Type-safeness in Shell

Since writ­ing the post on a hy­po­thet­i­cal hull lan­guage as an al­ter­na­tive to shell I can­not stop think­ing about the short­com­ings of shell.

And one think that comes to mind over and over is type-safe­ness. Shell treats ev­ery­thing as a string and that’s the source of both its power and its poor main­tain­abil­ity.

So when I ask whether shell can be im­proved, the ques­tion is ac­tu­ally more sub­tle: Can it be im­proved with­out com­pro­mis­ing its ver­sa­tility? Can we, for ex­am­ple, be more type-safe with­out hav­ing to type Java-like stuff on the com­mand line? Without sac­ri­fic­ing the pow­er­ful and dan­ger­ous fea­tures like string ex­pan­sion?

I mean, you can write shell-like scripts in Python even to­day and use type hints to get type safe­ness. But in real world this prac­tice seems to be re­stricted to writ­ing more com­plex pro­grams, pro­grams that re­quire ac­tual in-lan­guage pro­cess­ing, com­plex con­trol flow, use of libraries and so on. Your typ­i­cal shell script which just chains to­gether a hand­ful of UNIX util­ities — no, I don’t see that hap­pen­ing a lot.

To put it in other words, differ­ent “script­ing lan­guages” man­aged to carve their own prob­lem spaces from what once used to be the do­main of shell, but al­most none of them at­tacked its very core use case, the place where it acts as a dumb glue be­tween stand-alone ap­pli­ca­tions.
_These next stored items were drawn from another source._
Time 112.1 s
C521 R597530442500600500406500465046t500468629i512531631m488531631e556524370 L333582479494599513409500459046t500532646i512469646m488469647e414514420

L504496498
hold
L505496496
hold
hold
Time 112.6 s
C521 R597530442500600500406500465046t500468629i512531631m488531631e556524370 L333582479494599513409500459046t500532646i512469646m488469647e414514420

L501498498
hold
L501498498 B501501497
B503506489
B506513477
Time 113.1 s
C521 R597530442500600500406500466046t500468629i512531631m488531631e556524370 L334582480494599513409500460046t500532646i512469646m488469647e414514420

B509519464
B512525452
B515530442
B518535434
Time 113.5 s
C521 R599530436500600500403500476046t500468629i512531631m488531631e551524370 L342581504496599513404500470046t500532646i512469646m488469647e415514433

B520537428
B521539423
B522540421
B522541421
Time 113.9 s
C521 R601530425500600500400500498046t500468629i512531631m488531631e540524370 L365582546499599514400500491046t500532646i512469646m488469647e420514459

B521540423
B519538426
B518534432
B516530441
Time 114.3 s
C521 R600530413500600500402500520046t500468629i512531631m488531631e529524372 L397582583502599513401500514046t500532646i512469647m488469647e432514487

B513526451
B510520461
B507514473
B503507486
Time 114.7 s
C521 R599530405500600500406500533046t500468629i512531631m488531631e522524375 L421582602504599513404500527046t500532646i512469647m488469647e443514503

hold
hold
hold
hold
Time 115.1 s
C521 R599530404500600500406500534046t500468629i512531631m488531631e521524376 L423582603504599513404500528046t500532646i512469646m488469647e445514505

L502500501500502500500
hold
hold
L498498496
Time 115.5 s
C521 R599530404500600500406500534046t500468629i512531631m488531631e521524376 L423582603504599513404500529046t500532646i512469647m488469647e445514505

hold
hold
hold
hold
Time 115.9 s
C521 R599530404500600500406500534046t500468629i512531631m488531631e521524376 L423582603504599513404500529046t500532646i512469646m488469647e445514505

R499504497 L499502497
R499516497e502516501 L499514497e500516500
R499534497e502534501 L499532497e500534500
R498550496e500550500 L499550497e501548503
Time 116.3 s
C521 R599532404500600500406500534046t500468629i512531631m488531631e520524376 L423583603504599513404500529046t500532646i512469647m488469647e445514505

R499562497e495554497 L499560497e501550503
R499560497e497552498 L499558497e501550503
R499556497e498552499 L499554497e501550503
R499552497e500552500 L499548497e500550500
But when writ­ing shell scripts, I ob­serve that I do have a type sys­tem in mind. When I type “ls” I know that an ar­gu­ment of type “path” should fol­low. Some­times I am even ex­plicit about it. When I save JSON into a file, I name it “foo.json”. But none of that is for­mal­ized in the lan­guage.

And in some way, albeit in a very hacky one, shell is to some ex­tent aware of the types. When I type “ls” and press Tab twice a list of files ap­pears on the screen. When I type “git check­out” press­ing Tab twice re­sults in a list of git branches. So, in a way, shell “knows” what kind of ar­gu­ment is ex­pected.

And the ques­tion that’s bug­ging me is whether the same can be done in a more sys­temic way.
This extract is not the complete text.